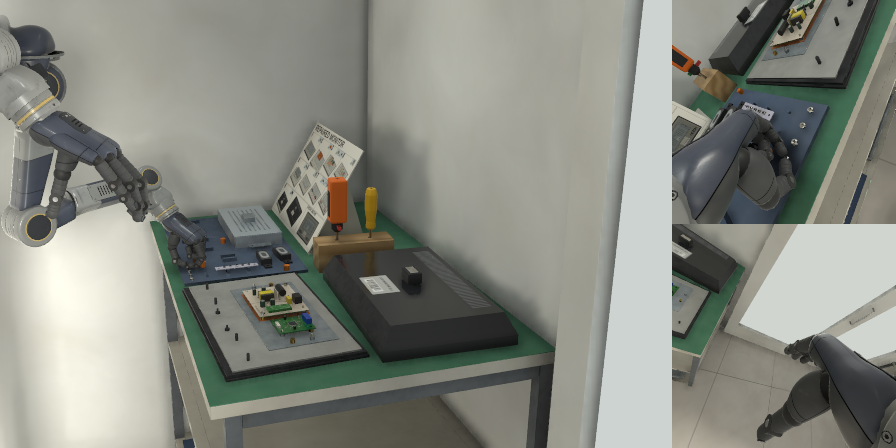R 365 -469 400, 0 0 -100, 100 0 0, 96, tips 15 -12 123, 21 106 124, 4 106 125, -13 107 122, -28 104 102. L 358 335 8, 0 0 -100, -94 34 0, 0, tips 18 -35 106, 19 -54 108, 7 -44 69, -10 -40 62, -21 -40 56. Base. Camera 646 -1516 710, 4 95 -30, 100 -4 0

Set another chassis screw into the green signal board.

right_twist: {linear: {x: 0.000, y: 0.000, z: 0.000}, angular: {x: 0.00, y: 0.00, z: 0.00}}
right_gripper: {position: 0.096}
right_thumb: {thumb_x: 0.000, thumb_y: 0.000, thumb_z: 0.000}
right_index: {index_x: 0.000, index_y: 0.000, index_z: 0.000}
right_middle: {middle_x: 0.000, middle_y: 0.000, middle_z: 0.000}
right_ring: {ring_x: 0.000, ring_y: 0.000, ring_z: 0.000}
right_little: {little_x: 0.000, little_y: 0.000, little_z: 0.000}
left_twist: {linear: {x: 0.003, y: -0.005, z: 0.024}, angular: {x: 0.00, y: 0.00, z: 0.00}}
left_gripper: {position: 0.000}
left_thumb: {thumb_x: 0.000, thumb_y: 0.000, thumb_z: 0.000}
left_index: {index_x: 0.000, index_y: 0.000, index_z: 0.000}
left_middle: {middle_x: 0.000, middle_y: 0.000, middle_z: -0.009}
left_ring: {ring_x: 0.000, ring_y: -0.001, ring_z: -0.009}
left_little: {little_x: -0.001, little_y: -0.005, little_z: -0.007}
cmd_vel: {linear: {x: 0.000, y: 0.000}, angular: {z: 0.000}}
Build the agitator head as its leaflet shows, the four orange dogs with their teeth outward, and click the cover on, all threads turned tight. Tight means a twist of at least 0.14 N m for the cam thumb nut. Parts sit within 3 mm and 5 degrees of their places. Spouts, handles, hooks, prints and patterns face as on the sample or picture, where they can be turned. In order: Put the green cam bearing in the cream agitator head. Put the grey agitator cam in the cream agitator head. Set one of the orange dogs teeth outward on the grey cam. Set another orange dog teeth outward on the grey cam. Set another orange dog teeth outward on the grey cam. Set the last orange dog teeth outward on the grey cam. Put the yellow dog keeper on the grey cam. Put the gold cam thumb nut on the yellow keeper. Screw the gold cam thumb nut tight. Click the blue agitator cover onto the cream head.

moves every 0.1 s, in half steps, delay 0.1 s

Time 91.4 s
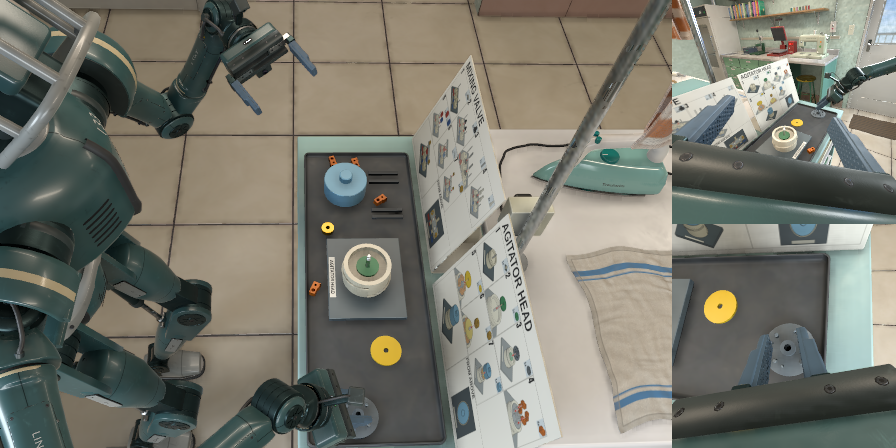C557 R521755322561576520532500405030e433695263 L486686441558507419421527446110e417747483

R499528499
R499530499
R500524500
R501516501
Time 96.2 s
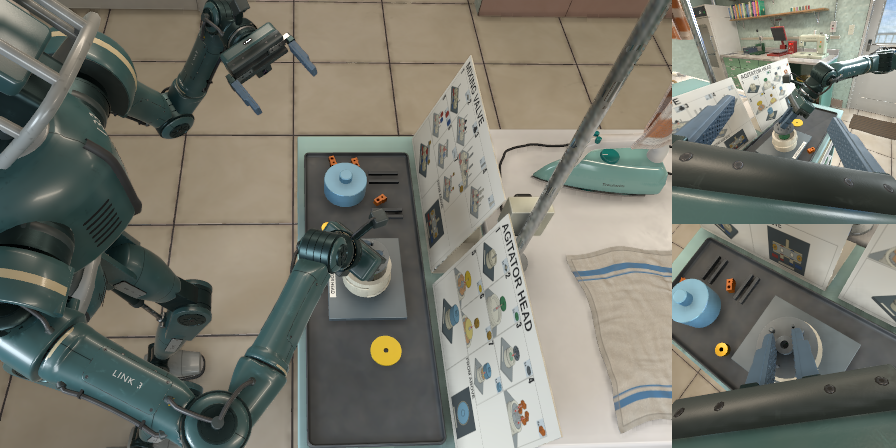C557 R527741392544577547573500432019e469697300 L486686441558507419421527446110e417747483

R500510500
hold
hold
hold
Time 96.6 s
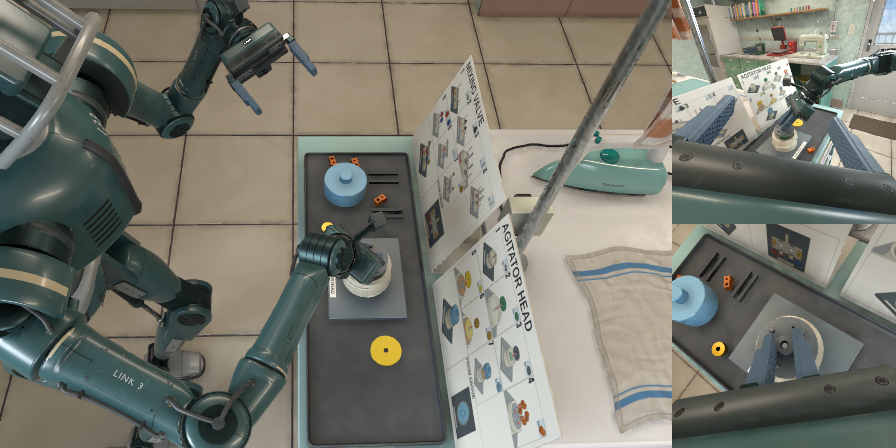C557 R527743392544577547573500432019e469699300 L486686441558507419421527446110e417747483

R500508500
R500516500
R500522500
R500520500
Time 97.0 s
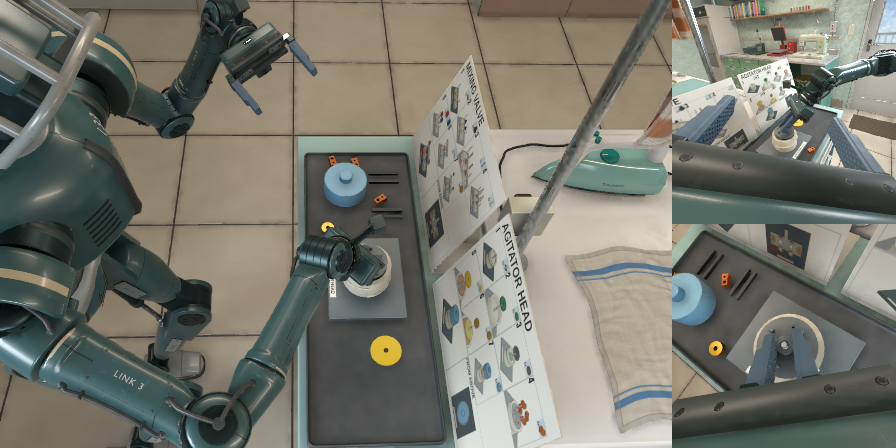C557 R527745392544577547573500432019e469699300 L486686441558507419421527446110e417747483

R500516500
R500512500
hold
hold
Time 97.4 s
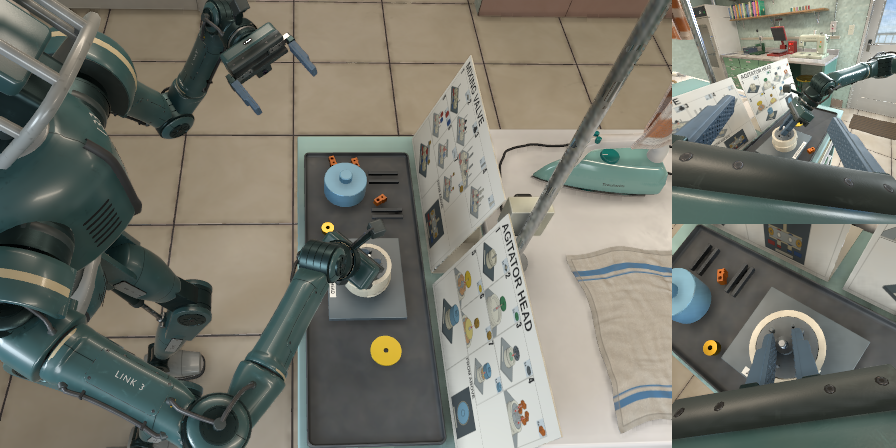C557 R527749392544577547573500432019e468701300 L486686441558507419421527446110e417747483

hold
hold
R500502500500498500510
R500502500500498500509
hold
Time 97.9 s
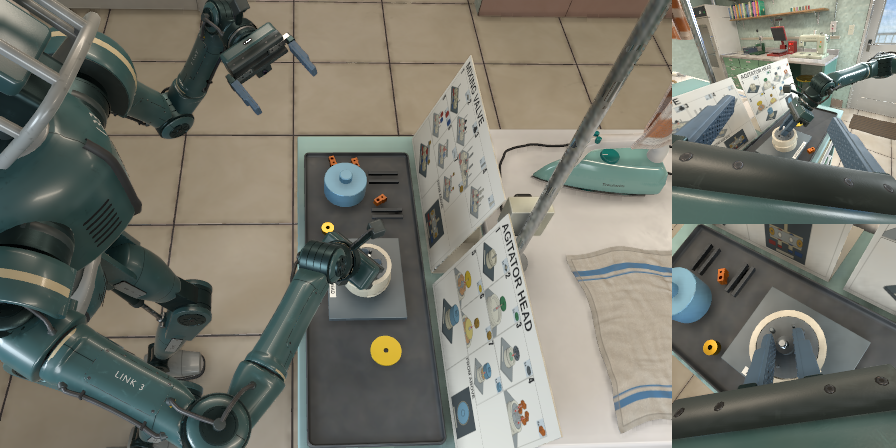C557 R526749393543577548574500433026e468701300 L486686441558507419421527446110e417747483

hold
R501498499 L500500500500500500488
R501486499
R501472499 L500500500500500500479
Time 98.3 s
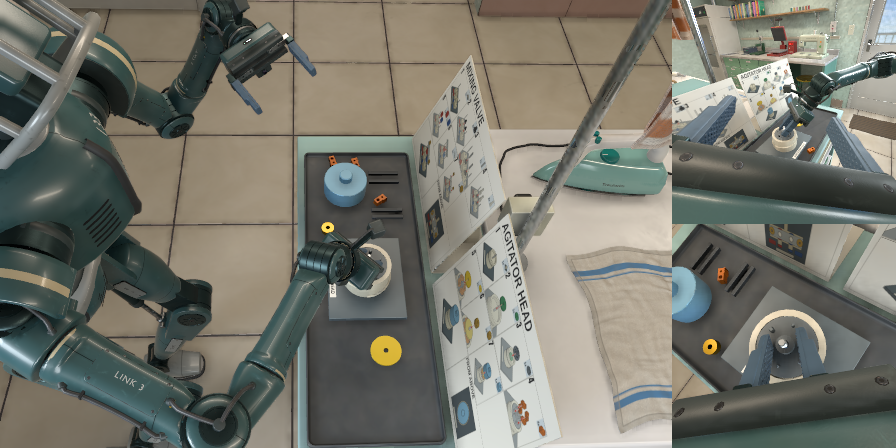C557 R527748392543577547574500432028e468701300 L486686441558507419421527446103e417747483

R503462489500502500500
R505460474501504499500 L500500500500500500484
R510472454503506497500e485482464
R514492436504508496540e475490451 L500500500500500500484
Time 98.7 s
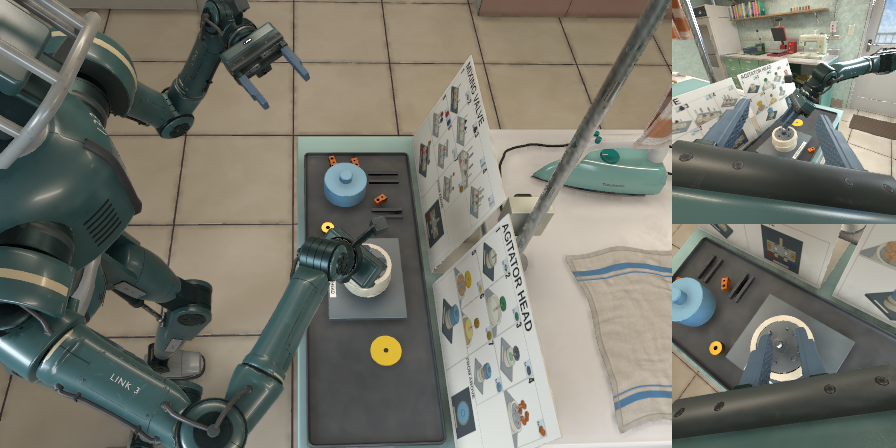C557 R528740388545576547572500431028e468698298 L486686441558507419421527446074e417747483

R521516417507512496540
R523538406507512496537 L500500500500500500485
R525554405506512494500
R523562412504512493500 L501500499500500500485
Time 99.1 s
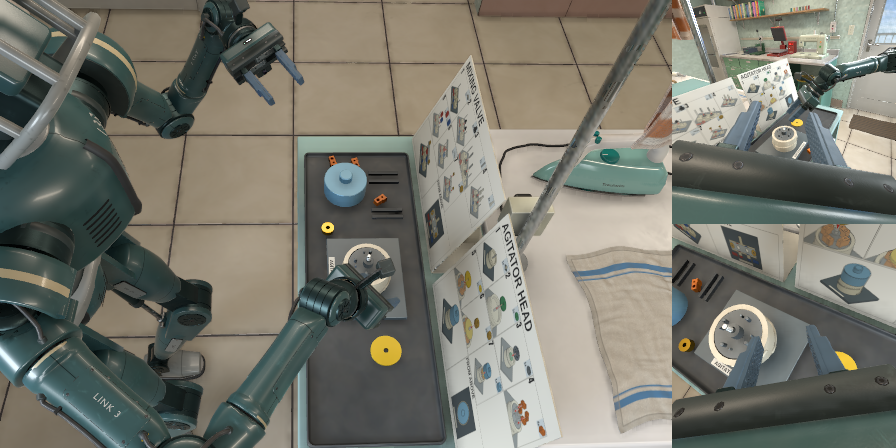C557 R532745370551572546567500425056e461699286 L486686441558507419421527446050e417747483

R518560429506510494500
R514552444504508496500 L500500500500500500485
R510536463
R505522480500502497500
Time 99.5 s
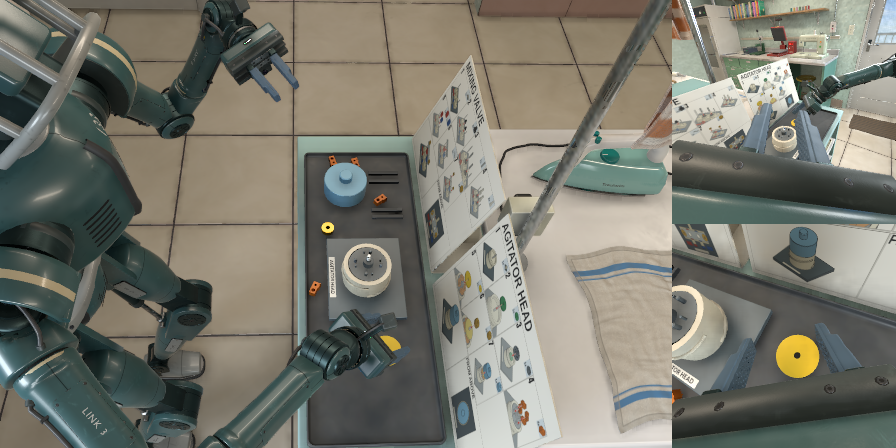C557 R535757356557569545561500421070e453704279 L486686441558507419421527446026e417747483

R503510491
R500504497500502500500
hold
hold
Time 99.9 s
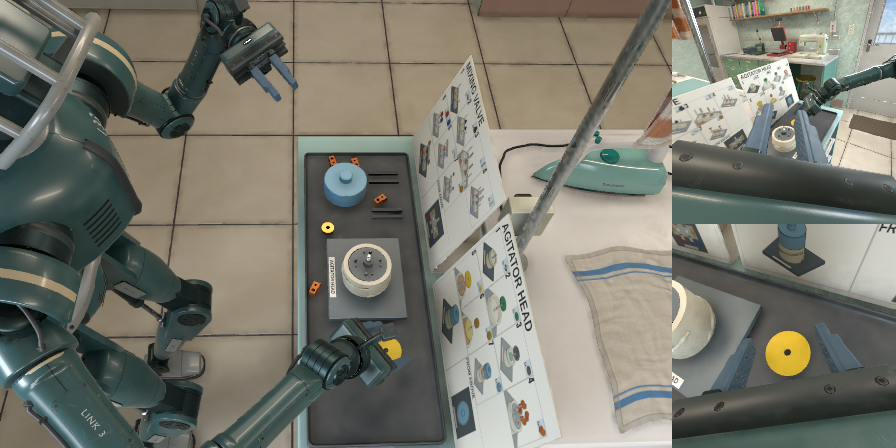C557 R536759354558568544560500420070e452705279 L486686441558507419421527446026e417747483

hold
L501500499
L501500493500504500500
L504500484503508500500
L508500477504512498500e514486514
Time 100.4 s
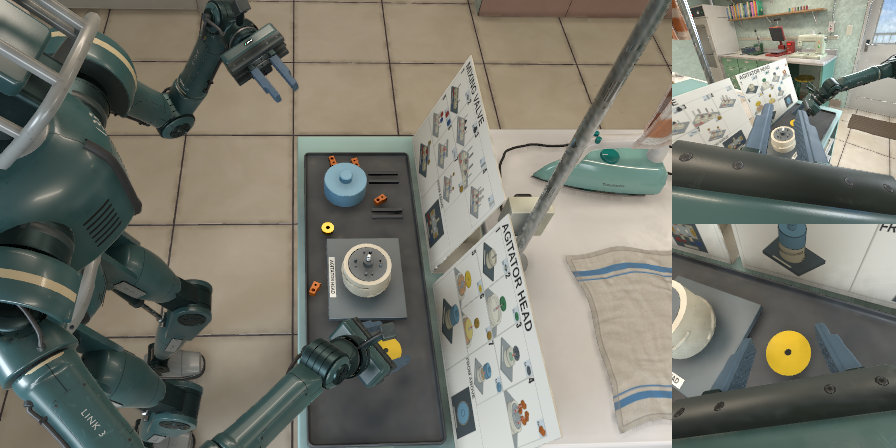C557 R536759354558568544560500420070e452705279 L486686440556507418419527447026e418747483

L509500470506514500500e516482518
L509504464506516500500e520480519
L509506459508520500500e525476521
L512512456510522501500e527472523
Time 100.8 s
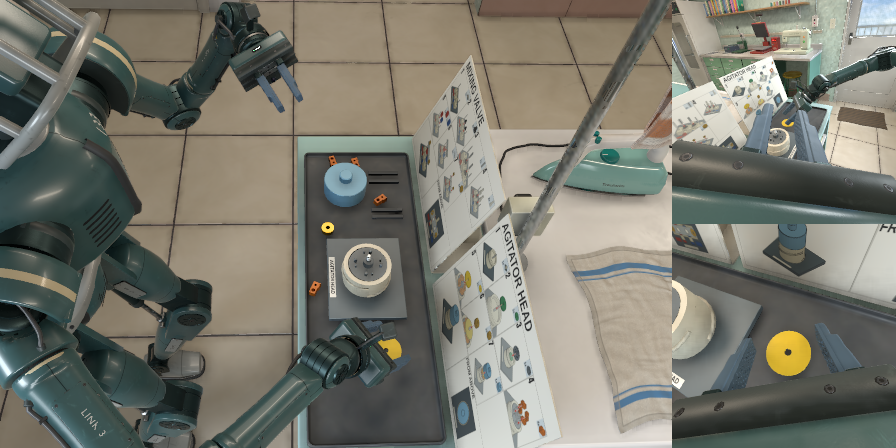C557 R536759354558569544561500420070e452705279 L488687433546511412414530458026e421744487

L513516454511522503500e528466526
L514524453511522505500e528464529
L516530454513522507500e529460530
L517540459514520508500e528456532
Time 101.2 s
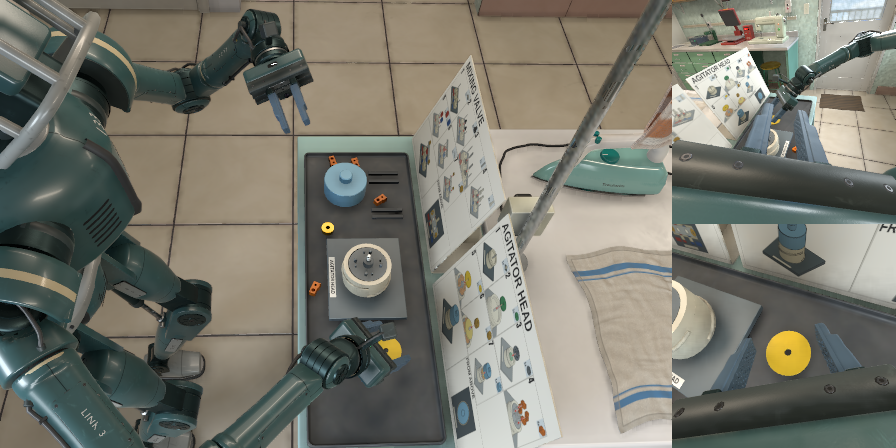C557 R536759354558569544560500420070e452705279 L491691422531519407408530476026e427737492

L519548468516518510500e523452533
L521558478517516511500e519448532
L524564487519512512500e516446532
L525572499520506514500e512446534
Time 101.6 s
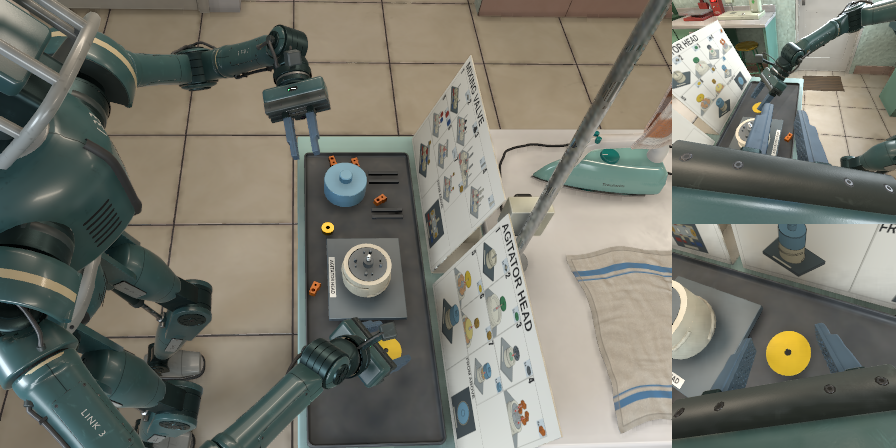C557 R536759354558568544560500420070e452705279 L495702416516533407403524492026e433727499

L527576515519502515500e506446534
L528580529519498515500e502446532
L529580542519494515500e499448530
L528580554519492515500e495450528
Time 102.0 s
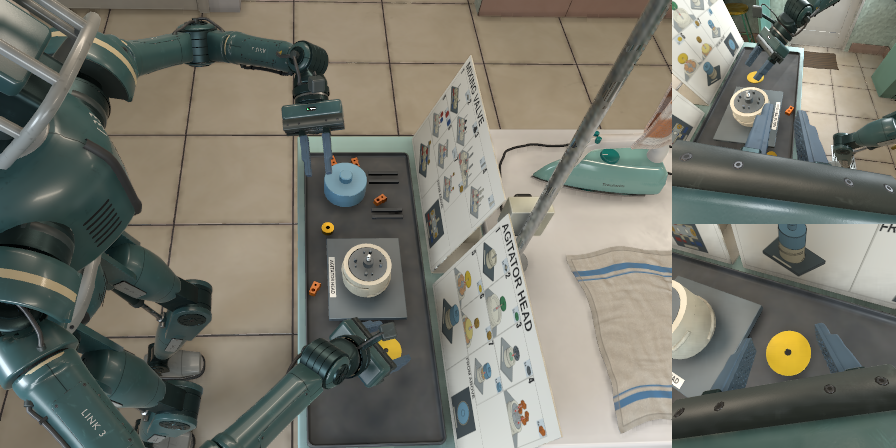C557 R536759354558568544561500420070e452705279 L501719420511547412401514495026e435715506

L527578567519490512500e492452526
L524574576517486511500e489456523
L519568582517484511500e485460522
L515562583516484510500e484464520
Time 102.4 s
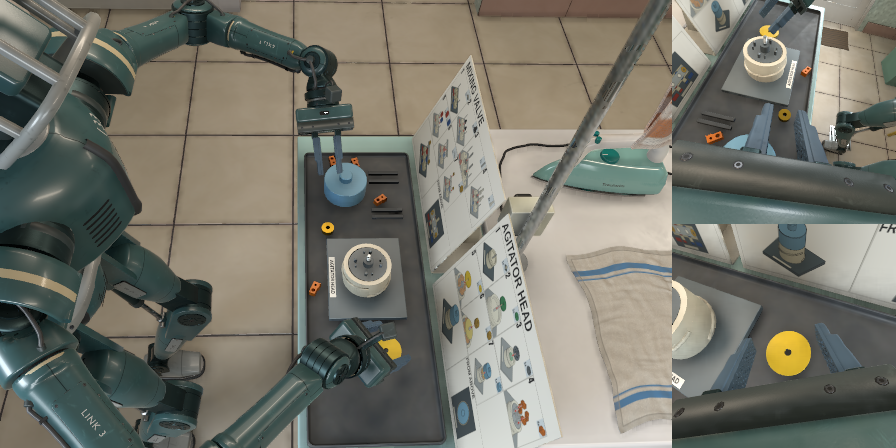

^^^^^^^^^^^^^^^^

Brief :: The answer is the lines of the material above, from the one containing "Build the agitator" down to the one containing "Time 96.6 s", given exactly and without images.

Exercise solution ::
Build the agitator head as its leaflet shows, the four orange dogs with their teeth outward, and click the cover on, all threads turned tight. Tight means a twist of at least 0.14 N m for the cam thumb nut. Parts sit within 3 mm and 5 degrees of their places. Spouts, handles, hooks, prints and patterns face as on the sample or picture, where they can be turned. In order: Put the green cam bearing in the cream agitator head. Put the grey agitator cam in the cream agitator head. Set one of the orange dogs teeth outward on the grey cam. Set another orange dog teeth outward on the grey cam. Set another orange dog teeth outward on the grey cam. Set the last orange dog teeth outward on the grey cam. Put the yellow dog keeper on the grey cam. Put the gold cam thumb nut on the yellow keeper. Screw the gold cam thumb nut tight. Click the blue agitator cover onto the cream head.

moves every 0.1 s, in half steps, delay 0.1 s

Time 91.4 s
C557 R521755322561576520532500405030e433695263 L486686441558507419421527446110e417747483

R499528499
R499530499
R500524500
R501516501
Time 96.2 s
C557 R527741392544577547573500432019e469697300 L486686441558507419421527446110e417747483

R500510500
hold
hold
hold
Time 96.6 s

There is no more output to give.